Posted August 8, 2013 03:52 PM by Jeffrey Kauffman

Doppelganger ReleasingEddie, the Sleepwalking Cannibal is the darkly humorous account of a painter with a creative block who suddenly finds himself inspired by the murderous adventures of a mute giant he's agreed to take care of in a small Canadian village. The film stars Thure Lindhardt and has received glowing reviews at several film festivals and screenings. Eddie's writer- director Boris Rodriguez sat down with Blu-ray.com's Jeffrey Kauffman for this exclusive interview.

Hi, Boris! It's great to be talking with you. I know you have a fairly common surname, but I'd be remiss if I didn't ask you if you are related to Robert Rodriguez?

No, no blood ties, but I of course love his work and wouldn't mind being compared to him.

Tell us a little bit about your background. Where are you from?

Well, I'm from Montreal, but my mom is Mexican and my Dad is Cuban so I've lived all over.

Wow! So you've been to Cuba?

Oh, yes, I've been to Cuba quite a bit. My parents wanted me to experience my cultural roots, and so they sent me to Cuba quite a bit when I was a teen. It was at the height of the Cold War, so it was pretty interesting.

Have you seen Chico & Rita?

No, I haven't even heard of it.

Oh, wow, you have to see it. It's a fantastic animated film that was nominated for an Oscar a couple of years ago that traces the life of a Cuban musician from the post-World War II era up through the present day. It deals with that whole Afro-Cuban movement that exploded that Dizzy Gillespie was involved in. The music is fantastic and the animation style is incredible.

That sounds really cool, like something I should watch with my father.

What's your background in film? Did you go to film school?

Yes, I went to the Hoppenheim School of Cinema at Concordia University in Montreal, and then to the Canadian Film Centre in Toronto, which is also known as the Norman Jewison Film School.

Did you start making films right away?

Well, I did some shorts, but I like to say I got "lost" in the world of television for a while.

What did you do?

I had a kind of crazy little niche where I would direct historical reenactments for documentaries.

Like what's on The History Channel?

Yes, but this was in Canada, so nothing for History, but for lots of other Canadian stations. And I also worked on some educational CD-ROMs, but I always wanted to move into feature film directing. I kind of considered this my "day job", and so when the chance to do Eddie came along, I jumped at it.
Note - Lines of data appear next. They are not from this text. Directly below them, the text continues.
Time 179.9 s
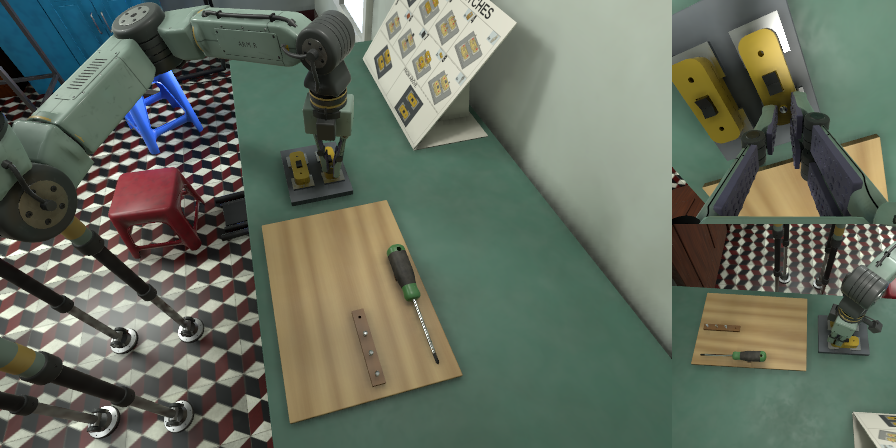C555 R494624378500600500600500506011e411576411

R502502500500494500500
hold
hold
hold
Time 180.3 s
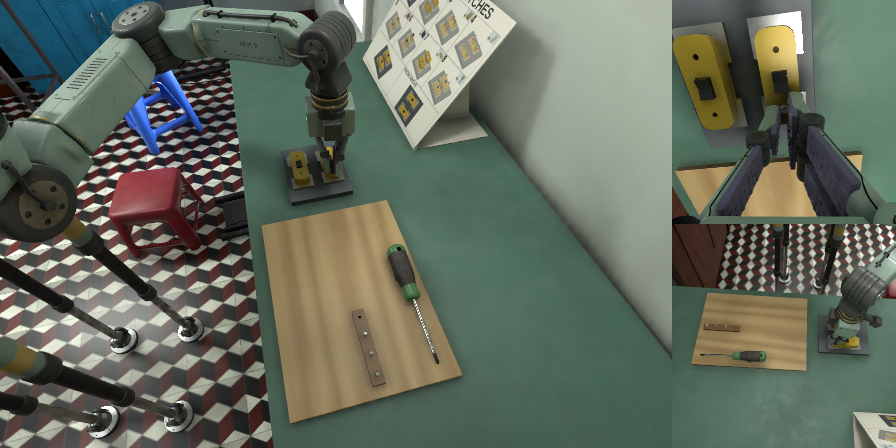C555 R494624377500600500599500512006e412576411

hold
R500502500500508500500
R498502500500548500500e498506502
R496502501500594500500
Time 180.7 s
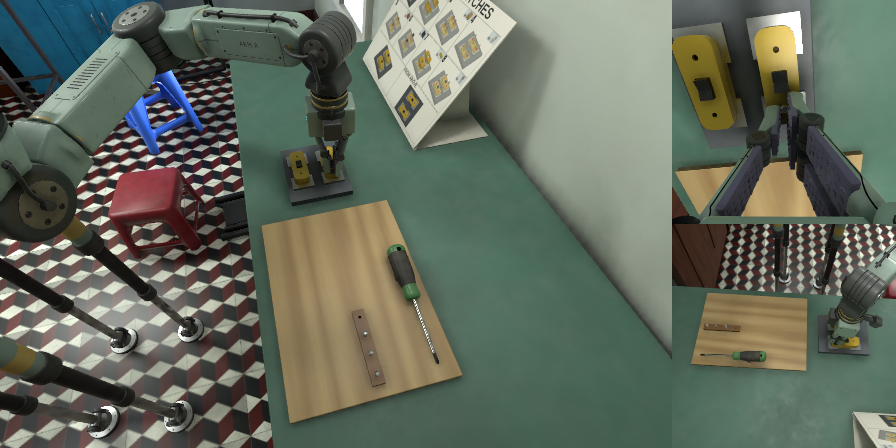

Tell us where the idea for Eddie the Sleepwalking Cannibal came from?

It was first pitched to me several years ago by my co-writer Jonathan Rannells. It was quite different then. It was about a novelist, not a painter, and it took place in North Carolina rather than Canada. It was actually about a retarded werewolf at the time.

Excuse me—did you say retarded werewolf?

Yes, a mentally challenged werewolf. But there were some problems with that concept. If he were a writer and a werewolf, he could only write a chapter every full moon, which left huge gaps in the timeline. So that had some issues. Ultimately Jon Rannells moved to Los Angeles and I stayed in Canada, but we finally figured out that it would be more colorful with an artist and a sleepwalking cannibal. With cannibals, you don't have any prescribed rules. With vampires or werewolves, there are already rules you have to follow.

So did you write the screenplay?

No, Jon and I collaborated, though I was the last writer on the last draft.


Was it easy to find funding since you were a first time feature director?

Well, that's kind of a long and involved story. A lot of people we approached wanted me to do it on a low, low budget, but I just didn't want to shoot it for really cheap. I knew something like Eddie would depend almost completely on the caliber of the performances, and so I needed to be able to attract major talent to the project. It was aesthetically unpleasing to me in any case to try to make the film too cheaply, but I just knew I needed to be able to have top flight acting talent involved.

So what happened?

Well the problem is that a lot of major Canadian talent tends to migrate south to the U.S. and doesn't want to come back north for low budget fare, so I decided to turn to Europe. And a Danish casting agent got me in touch with Thure Lindhardt. We met in L.A., went out for dinner and got drunk and he told me he wanted to do the film. With Thure on board, there was a whole new level of interest, including from Danish investors as well as German distributors. And so ultimately we were able to raise a fairly nice budget for a first feature.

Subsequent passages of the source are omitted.